Concerning ram speed: anything that operates safely witihin the expected operating freuqency/data rate should be fine. Ideally we'd have enough ram on-board, but I could also imagine driving external memory.

I can also propose to use this device plugged directly into the hardware as an FDD replacement as an added bonus, directly replaying the images from your host.

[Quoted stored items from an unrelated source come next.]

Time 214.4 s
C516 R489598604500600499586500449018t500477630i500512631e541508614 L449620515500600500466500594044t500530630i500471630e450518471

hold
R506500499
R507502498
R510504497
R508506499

Or even inerfacing to some other USB device and say store your entire disk based collection on a dirt cheap (these days anyway...) 16GB flash.
Imo that would make more sense;
- no need to write
- no need to get hold of disks
- more fun
- very helpful for quickly checking emulation vs real hardware without ever writing a disk (I am not just talking about Amiga, but tons of other systems)
- very fast turn around time to those who'd still want to develop some disk based demo/game for nostalgia's sake

But first things first; let's get a hardware that would work according to the proposed/expected specs and flexibility. We can always extend on functionality later.

[mr.vince]

Its funny that you mention the floppy emulator. That was my first idea when I though about playing on real silicon. But this won't help reading original disks, so I gave that hardware a lower ranking on my "things I always wanted to get involved with" list.

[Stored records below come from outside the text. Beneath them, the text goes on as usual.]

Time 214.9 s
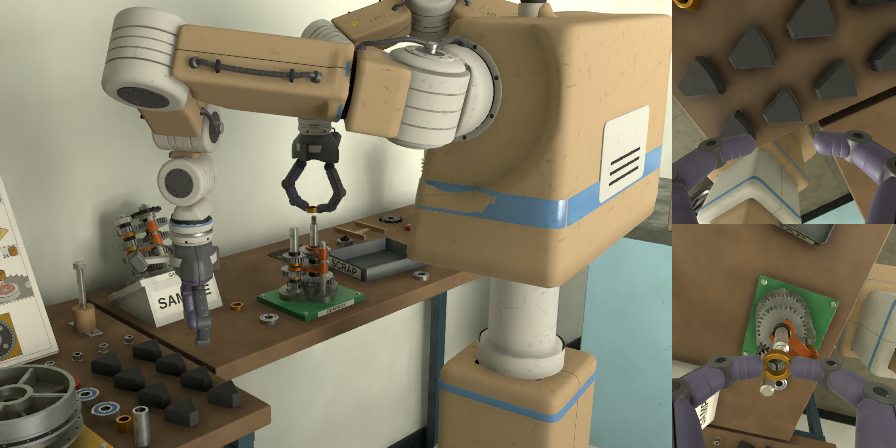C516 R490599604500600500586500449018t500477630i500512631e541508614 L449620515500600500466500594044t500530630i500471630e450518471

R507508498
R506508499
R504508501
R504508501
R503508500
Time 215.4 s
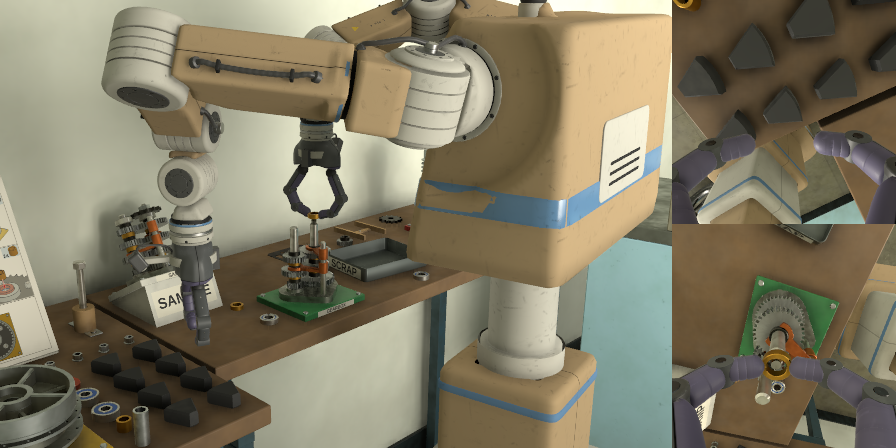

Apparently, there already is a thingie doing this:
http://eab.abime.net/showthread.php?t=34444

But obviously this is only for use with a) a real computer feeding the data or b) an sd card plus (beware, assumption) it will not work with IPFs from sd card as the dynlib for IPFs is not open source and will not run on the FPGA.

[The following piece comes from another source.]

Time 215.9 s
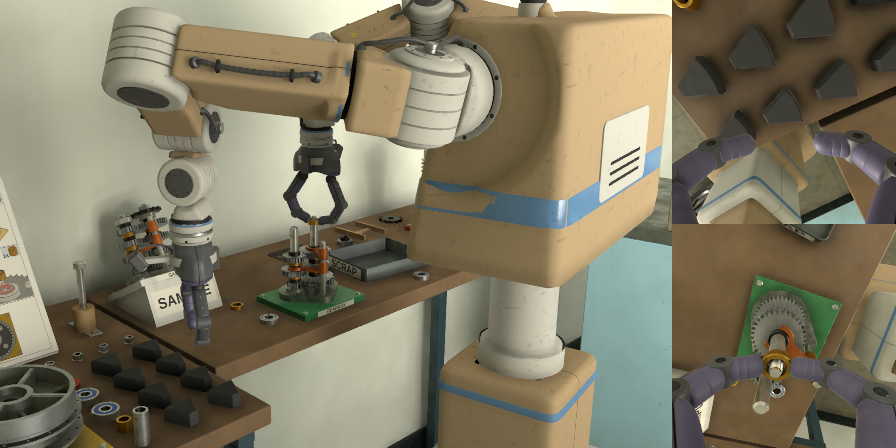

Just before we start whining: Rich - concerning the hardware we're going to make is powerful enough (looking at the specs it should be), could this concept be integrated lateron?

Gee, this is so exciting. I guess I am going to buy a second A500 off eBay and I really would like to turn on my soldering iron just *right now*.

Best,
Chris

[Eclipse]

This will copy virtually 1:1? And copy back IPF images?

[RichAplin]

Hiya,

Eclipse: That's the plan. And you get to make it yourself (so a nice glow of pride) and you give an old washed up PC floppy drive a new lease of life.

Floppy emulator; sure. Can't see any problems with that. The guy who did the Amiga-on-an-FPGA did such a thing (reading data off SD card) so he could load disks. The "deluxe" PCB I suggested has an SD slot so it would be easy enough to do. There are other ARM boards around with LCD/OLED displays and buttons so you could make it all standalone; it really just depends how much one wants to fiddle with electronic gadgets; it's all pretty easy nowadays I have to say. ;-)

The RAM issue is up in the air ; yes you can hook external RAM onto this CPU (although it's tedious number of wires to solder) and the more deluxe of the proposed development boards has an SD card slot so there is easy, infinite storage right there. (Using an SD card as a track buffer is not a brilliant idea for a couple of reasons but might be made to work in a pinch with a fast enough SD card).

I am currently assuming that it can be made to work with on-the-fly streaming of data over USB, which looking at the numbers should I think work ok.
If the PC has some kind of fit and fails to poll the USB bus frequently enough you'd get a buffer overrun in the Cyclone but it's easily detected and you'd just reread the track. It's not acceptable for this to happen very often of course.

There aren't lots of cheap SoCs with more than 64k RAM because they tend to balance it out with other things (more Flash generally).
However on-chip ram is also very fast; if we add off-chip ram we add much construction complexity (or we just upgrade the board to the $150-$200 level and get one with gobs of SDRAM etc. There are a number of boards with ARM11's at 500Mhz and hundreds of megs of ram (& I have a couple in the mail for another job) but what's the fun in that? ;-)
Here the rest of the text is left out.